GSA Annual Meeting in Indianapolis, Indiana, USA - 2018

Paper No. 131-12
Presentation Time: 5:00 PM

HAZARD ASSESSMENT AND TOPOGRAPHIC CONTROL ON POST-SEISMIC DEBRIS FLOWS: INSIGHTS FROM THE 2015 GORKHA EARTHQUAKE


DAHLQUIST, Maxwell Philip, Department of Earth Sciences, University of Southern California, 3651 Trousdale Pkwy, Rm 117 Zumberge Hall of Science, Los Angeles, CA 90089 and WEST, A. Joshua, Department of Earth Sciences, University of Southern California, Los Angeles, CA 90089

Postseismic debris flows are an important component of the cascading hazard chain following large earthquakes, propagating destruction and loss of life many kilometers downstream from the steep hillslopes where coseismic landslides occur. Debris flow hazard assessment in the wake of a large earthquake is extremely time-sensitive, as landslide material in steep, colluvial channels may be mobilized during the next significant rainfall after the earthquake. Therefore, improving our understanding of when and where postseismic debris flows are most likely to take place, and developing a rapidly applicable model for hazard analysis, is critical for protecting vulnerable lives and allocating disaster response resources. A major gap in understanding of debris flow processes and the hazards they pose is the lack of large datasets of debris flows associated with a single earthquake. We compile an inventory of debris flows associated with the 2015 Gorkha earthquake in the Nepal Himalaya to field test prior experimental studies on debris flow initiation and develop a new model for hazard assessment. We are able to identify and distinguish two distinct mechanisms for debris flow initiation: 1) co-seismic landslide debris deposited in steep channels is remobilized during monsoon rains; and 2) post-seismic landslides occur in saturated conditions and become fluidized and channelized. Debris flows initiating by these different mechanisms appear to occur in channels with distinct geometry and may have different runout characteristics.
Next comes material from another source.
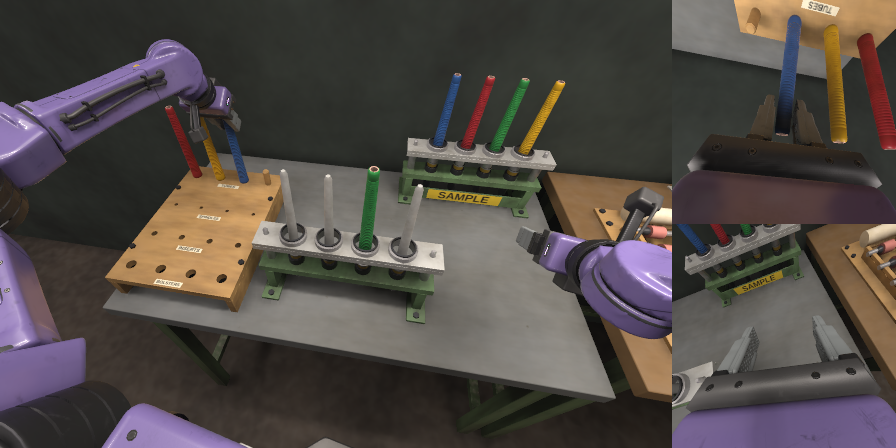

We find that debris flows initiating by mechanism 1 initiate in channels with a similar threshold slope to that identified in flume experiments. These debris flows occurred almost exclusively during the 2015 monsoon, indicating that unstable landslide debris is largely flushed out from steep, debris-flow susceptible channels during the first rainy season. Identifying channel segments which exceed the threshold slope for debris flow formation and which are within a certain distance of a co-seismic landslide offers the potential to develop a swiftly applicable model for assessing hazards posed by post-seismic debris flows, based only on a landslide map and topography data.